Teori retorika berpusat pada pemikiran mengenai retorika yang disebut Aristoteles sebagai alat persuasi yang tersedia. Maksudnya seorang pembicara yang tertarik untuk membujuk khalayaknya harus mempertimbangkan tiga bukti retoris, yaitu sebagai berikut :
Logos ( Logis, alasan, bukti pembicaraan )
- Struktur berbicara
- Referensi
- Perbandingan
Ethos ( Emosi, isi )
- Cerita
- Kutipan Interpersonal
- Jiwa Bahasa
Pathos ( Kredibilitas, Kepercaayaan )
- Personal Branding
- Keyankinan Sumber
- Krediblitas
Kepemimpinan
Cara menjadi Pemimpin
Berikut ini adalah beberapa ciri-ciri agar seseroang menjadi pemimpin yang baik untuk organisasinya, yaitu sebagai berikut :
- Karakter & Intergritas.
- Memiliki VISI dan MISI
Pemimpin yang baik harus mempunyai VISI & MISI yang jelas.
- Rendah Hati
Pemimpin harus bersifat seperi padi, semakin baik padinya semakin menunduk pula ia.
- Mendengarkan Anggotanya.
Seorang pemimpin harus bisa mendengarkan pemikiran dan masukan anggotanya.
Kenapa Harus Memiliki Pemimpin?
Jawaban dari pertanyaan tersebut adalah "kenapa tidak" Karena adanya pemimpin dalan suatu organisasi sangatlah bermanfaat bagi organisasi tersebut.
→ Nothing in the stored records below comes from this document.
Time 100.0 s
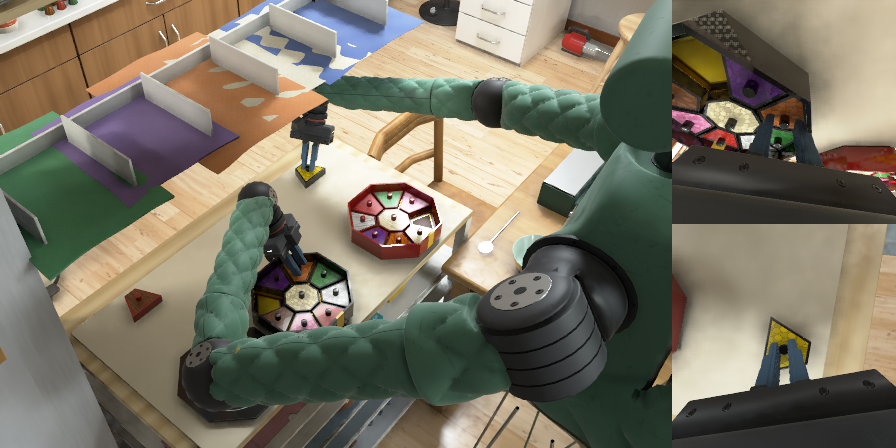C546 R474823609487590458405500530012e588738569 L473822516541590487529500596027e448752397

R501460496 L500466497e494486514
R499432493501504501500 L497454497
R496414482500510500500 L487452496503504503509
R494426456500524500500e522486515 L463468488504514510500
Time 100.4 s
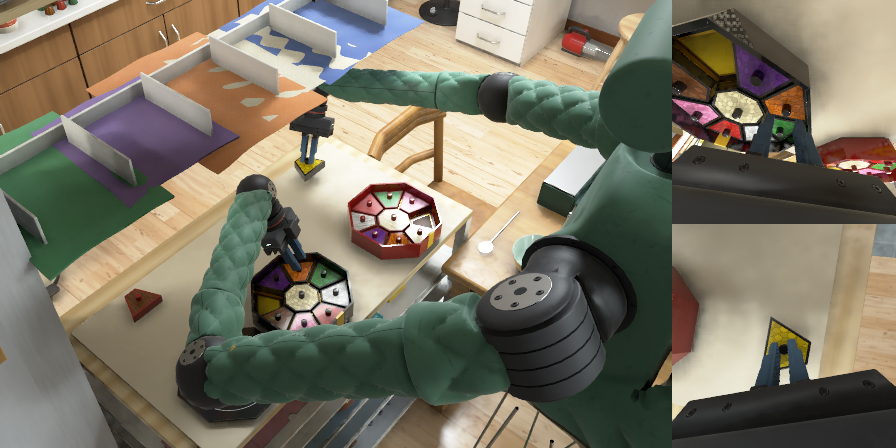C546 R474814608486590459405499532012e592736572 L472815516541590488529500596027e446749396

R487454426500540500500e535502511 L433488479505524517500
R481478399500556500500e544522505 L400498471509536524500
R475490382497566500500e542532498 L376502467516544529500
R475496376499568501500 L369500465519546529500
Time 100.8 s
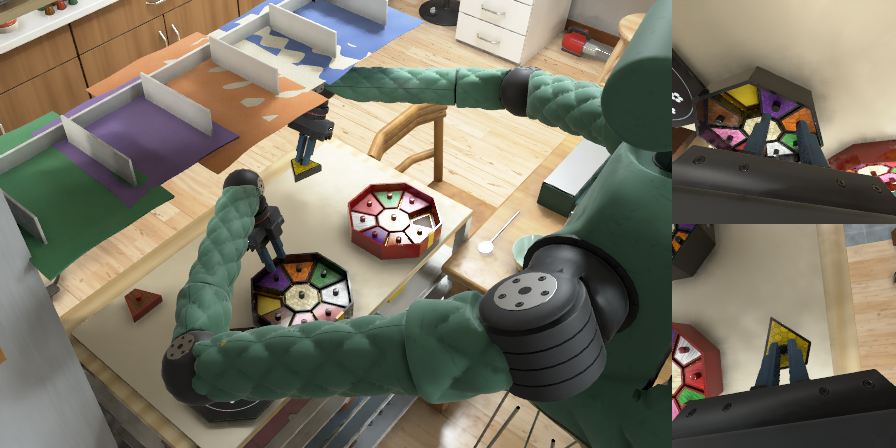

Jika suatu organisasi tidak memilki pemimpin efek buruknya banyak sekali, seperti orang-orang menjadi egois dan individualis. Pemimpinan juga sangat diperlukan karena pemimpin menyelesaikan masalah perlunya kebersamaan di dalam suatu organisasi.
Pemimpin Yang Buruk
Jika ada pemimpin yang mensejahterakan organisasinya, maka adapula pemimpin buruk yang menjatuhkan organisasianya. Agar seseorang tidak menjadi pemimpin yang buruk, berikut adalah beberapa sifat-sifat seroang pemimpin buruk yang harus dihindari, yaitu :
- Otoriter, memaksakan kehendaknya dan tidak mendengarkan tanggapan orang lain.
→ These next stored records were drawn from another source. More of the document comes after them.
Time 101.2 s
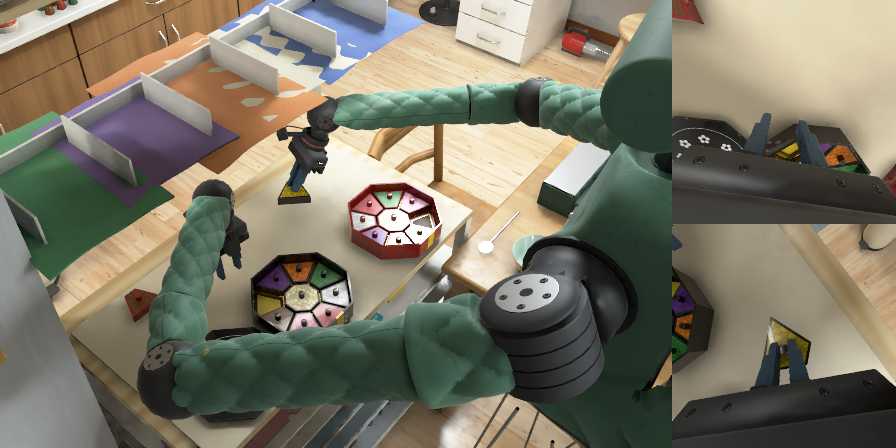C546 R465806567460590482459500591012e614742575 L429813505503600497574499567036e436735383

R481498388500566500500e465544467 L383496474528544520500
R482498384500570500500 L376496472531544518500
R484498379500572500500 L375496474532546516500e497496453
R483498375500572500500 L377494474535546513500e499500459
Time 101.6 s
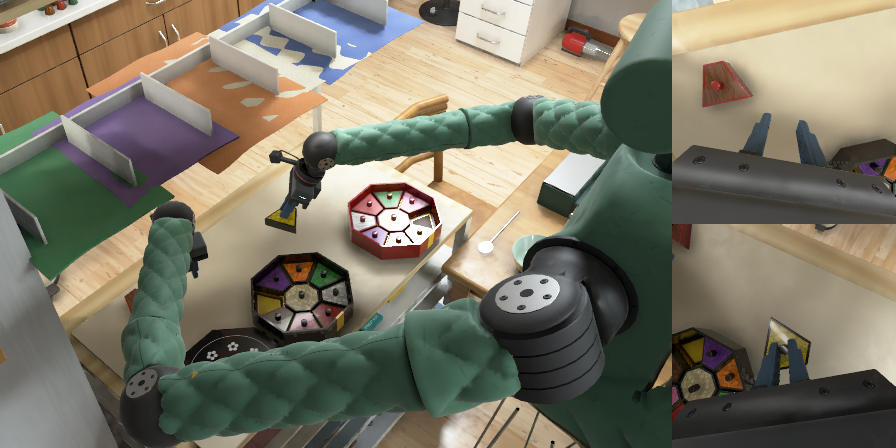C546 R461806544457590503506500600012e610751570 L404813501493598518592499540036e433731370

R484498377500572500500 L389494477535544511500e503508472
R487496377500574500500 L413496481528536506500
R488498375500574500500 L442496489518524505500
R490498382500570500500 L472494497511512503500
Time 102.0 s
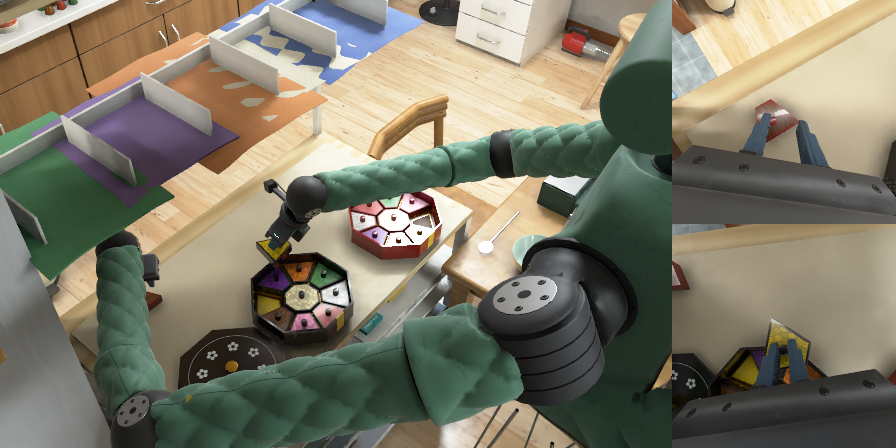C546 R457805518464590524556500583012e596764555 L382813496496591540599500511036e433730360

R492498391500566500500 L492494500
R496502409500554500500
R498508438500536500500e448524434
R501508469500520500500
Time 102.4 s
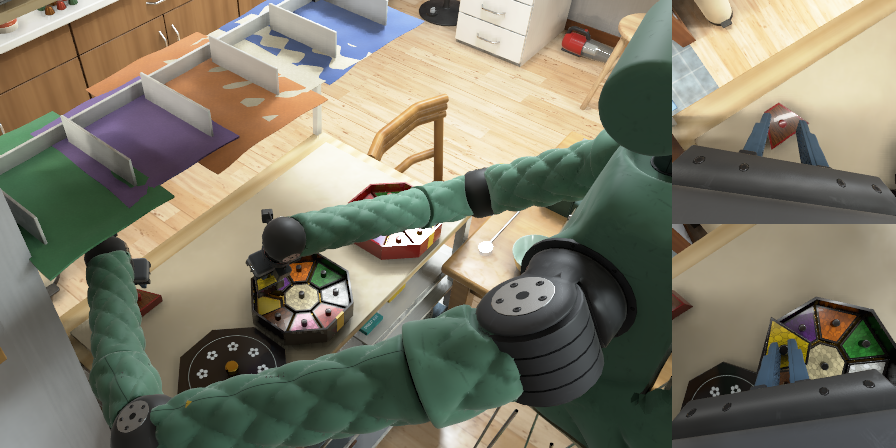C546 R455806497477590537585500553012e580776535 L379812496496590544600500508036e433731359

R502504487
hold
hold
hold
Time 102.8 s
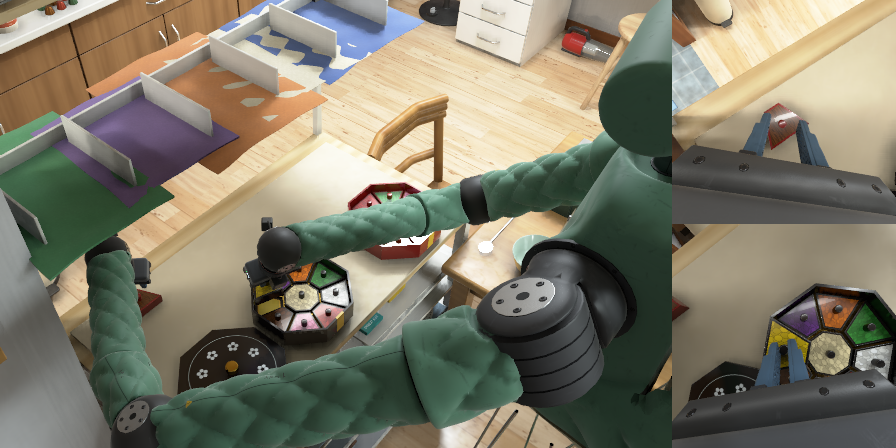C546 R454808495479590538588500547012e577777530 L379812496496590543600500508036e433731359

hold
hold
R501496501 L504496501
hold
- Lambat mengambil keputusan, yang dapat memperlambat tercapainya tujuan.
- Pilih kasih, mengutamakan seseorang dengan alasan personal dirinya, bukan kemampuannya.
Sekian penjelasan ulang dari saya, meteri yang disampaikan oleh Abang Zaki dan Bang Arya, pada Upgrading New Student Of System Information 2022 hari Sabtu, 10 September 2022. Jika ada kekurangan saya mohon maaf sebesar-besarnya. Sampai jumpa di artikel selanjutnya.
Wassalamu'alaikum Warahmatullahi Wabarakatuh.